If the issue happens again, do what you can to capture the messages - the more specific the messages are, the easier it’ll be for someone to help you.

@as-muncher So this is the external HDD attached to the laptop at the USB port with full-disk encryption? If so, could be overloading the USB port, is the external HDD in a powered enclosure and powered?

1 Like

@malcolmlewis The external HDD is just connected to USB port, not powered externally.

@hendersj It would be nice if I could set some sort of flag, or if gparted or Disks, when trying to do a scan on a running system, would scan the drive for errors on the next boot, changing the init script to do that.

You could always boot from rescue media or live media and run a filesystem check manually, rather than waiting for the next boot and trying to automate it for boot time.

@as-muncher then I would suggest you look at powering the enclosure especially with a HDD…

1 Like

I think it’s not serious, just because if it was a power issue, then I would hear the drive chunking, starting and stopping. It’s not a power issue.

and there’s no option to boot in safe mode at the boot screen eh?

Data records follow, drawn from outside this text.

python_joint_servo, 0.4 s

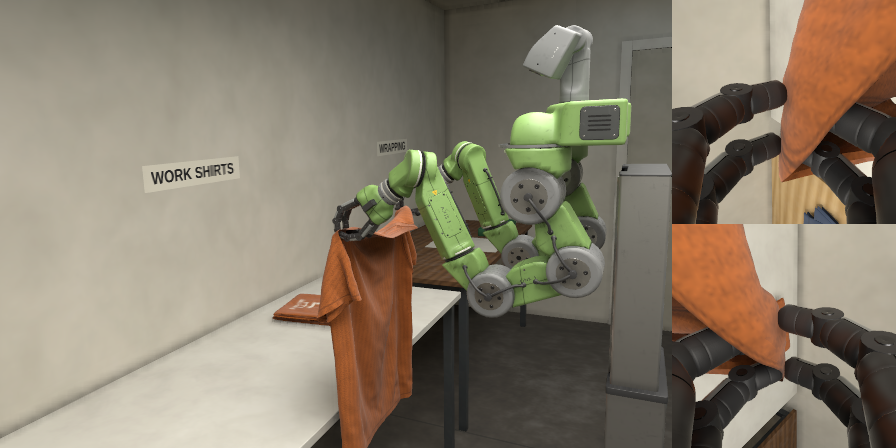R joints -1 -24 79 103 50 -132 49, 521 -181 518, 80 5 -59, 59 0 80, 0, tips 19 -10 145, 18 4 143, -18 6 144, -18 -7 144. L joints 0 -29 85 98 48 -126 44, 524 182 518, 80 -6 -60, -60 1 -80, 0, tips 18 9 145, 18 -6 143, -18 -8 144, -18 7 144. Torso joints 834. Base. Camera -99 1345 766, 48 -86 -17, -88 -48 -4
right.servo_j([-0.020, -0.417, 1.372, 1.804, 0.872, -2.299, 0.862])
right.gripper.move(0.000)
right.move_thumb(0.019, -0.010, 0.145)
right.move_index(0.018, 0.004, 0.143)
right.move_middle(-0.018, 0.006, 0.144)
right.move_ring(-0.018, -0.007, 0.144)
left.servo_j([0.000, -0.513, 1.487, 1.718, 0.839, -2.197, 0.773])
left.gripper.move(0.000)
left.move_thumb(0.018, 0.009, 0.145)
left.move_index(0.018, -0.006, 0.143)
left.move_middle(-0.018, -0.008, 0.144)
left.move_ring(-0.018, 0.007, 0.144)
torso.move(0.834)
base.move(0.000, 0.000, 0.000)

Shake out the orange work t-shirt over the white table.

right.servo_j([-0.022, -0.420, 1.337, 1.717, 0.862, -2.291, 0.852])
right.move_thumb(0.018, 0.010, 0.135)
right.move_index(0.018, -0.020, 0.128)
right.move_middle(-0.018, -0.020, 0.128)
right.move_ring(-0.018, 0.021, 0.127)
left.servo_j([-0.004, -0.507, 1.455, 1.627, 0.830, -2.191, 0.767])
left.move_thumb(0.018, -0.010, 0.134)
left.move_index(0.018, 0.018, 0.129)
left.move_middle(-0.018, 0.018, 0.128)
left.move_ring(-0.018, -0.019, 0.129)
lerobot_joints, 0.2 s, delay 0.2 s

I’d still check the power specs for the HDD, USB are generally 500mA, if having issues the port will power off or blow up… filesystem corruption…

I usually have it plugged into a powered 5port hub and I’m mindful of the electricity current drain and the specs of the hub.

@as-muncher Ahh then it is powered via an external source not the laptop… I’d be looking at the hub then, power the device and plug direct to the laptop to ensure all is ok.

I’m pretty sure it’s not a power issue. I think what may be the cause is that I have on a couple of occasions, held down the power button in xfce because it would not power off immediately. I guess the settings have to be set for Gnome, KDE, and xfce for what to do with the power buttons? That could possibly be it. I don’t know. I haven’t had an issue since, with the system powering off due to btrfs filesystem errors.

Those filesystem issues can certainly be caused by insufficient power.

I’d have a look at dmesg while the system is running and see what it’s reporting. My guess is that it’s probably going to be telling you a lot is happening specifically with that drive.

Storage devices are pretty sensitive to not having enough power, and faulty power regulator or just insufficient power being provided are a great way to end up with a completely corrupted drive.

And an external hub can certainly develop power issues. I used to have one that absolutely fried a USB Yubikey that had previously worked just fine in it.

This topic was automatically closed 30 days after the last reply. New replies are no longer allowed.